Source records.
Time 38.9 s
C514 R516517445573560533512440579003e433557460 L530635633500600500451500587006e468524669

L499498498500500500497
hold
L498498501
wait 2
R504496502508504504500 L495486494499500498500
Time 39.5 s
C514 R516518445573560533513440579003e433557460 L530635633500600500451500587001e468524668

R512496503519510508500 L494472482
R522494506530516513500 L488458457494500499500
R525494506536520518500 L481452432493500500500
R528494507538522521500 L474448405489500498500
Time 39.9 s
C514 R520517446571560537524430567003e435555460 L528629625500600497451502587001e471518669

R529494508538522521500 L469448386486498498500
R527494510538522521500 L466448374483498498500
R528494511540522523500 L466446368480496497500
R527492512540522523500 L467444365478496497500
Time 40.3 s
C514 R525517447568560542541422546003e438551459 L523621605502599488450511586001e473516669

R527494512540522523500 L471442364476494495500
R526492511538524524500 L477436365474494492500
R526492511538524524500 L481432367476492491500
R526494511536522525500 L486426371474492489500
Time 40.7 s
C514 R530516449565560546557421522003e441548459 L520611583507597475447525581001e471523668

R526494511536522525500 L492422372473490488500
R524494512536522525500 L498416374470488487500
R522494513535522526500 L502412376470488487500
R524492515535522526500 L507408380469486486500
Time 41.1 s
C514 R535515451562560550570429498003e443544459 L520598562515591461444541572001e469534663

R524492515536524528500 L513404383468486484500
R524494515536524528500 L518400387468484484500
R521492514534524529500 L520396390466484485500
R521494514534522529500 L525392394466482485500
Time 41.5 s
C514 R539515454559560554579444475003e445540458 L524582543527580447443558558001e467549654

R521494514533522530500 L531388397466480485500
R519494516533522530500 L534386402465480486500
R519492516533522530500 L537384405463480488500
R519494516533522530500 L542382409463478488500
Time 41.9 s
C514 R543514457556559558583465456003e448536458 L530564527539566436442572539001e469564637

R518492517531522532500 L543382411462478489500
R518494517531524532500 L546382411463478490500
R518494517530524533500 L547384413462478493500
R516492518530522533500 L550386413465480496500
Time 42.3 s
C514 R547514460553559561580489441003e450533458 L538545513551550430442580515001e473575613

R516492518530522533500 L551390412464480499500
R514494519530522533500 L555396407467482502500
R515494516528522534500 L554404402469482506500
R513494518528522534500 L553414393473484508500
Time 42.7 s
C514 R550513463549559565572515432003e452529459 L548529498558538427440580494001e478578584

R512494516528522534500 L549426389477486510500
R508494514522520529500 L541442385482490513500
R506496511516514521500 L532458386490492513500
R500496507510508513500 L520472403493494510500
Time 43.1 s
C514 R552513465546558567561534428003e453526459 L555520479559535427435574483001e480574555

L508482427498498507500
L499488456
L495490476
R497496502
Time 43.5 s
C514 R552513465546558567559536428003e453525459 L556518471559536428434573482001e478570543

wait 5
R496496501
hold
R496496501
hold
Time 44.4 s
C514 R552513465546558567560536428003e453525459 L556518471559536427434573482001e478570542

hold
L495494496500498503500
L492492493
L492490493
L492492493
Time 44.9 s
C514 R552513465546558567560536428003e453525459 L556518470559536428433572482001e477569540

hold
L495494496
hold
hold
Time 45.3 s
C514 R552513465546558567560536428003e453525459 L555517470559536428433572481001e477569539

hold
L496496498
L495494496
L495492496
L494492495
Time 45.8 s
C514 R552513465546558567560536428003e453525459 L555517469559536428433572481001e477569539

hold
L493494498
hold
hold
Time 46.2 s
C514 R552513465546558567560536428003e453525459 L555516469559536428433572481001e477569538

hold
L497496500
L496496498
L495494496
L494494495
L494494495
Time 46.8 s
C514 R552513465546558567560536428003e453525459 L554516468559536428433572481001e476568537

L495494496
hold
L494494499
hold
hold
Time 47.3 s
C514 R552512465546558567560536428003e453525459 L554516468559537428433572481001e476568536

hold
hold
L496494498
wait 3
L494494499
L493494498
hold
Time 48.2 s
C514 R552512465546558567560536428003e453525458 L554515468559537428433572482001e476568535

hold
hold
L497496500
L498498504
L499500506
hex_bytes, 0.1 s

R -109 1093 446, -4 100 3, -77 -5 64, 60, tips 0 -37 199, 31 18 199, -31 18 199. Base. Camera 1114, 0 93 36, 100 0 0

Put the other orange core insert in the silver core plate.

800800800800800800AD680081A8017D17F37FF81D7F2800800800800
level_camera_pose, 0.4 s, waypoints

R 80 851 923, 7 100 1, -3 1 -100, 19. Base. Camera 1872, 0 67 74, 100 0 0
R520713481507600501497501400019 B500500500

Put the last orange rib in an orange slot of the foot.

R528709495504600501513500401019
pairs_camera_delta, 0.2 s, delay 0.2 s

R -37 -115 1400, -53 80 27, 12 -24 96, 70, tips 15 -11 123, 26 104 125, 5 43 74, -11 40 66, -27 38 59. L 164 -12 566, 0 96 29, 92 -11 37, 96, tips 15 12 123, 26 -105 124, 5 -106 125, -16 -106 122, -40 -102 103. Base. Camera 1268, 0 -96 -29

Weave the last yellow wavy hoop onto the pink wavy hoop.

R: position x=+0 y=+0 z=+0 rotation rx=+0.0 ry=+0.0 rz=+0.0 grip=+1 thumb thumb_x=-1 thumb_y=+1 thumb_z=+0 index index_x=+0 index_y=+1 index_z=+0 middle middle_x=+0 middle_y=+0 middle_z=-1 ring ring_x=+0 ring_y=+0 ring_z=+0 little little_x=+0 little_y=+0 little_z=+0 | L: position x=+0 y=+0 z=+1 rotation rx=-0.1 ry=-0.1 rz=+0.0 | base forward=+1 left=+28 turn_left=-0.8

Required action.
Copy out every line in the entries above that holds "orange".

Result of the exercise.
Put the other orange core insert in the silver core plate.
Put the last orange rib in an orange slot of the foot.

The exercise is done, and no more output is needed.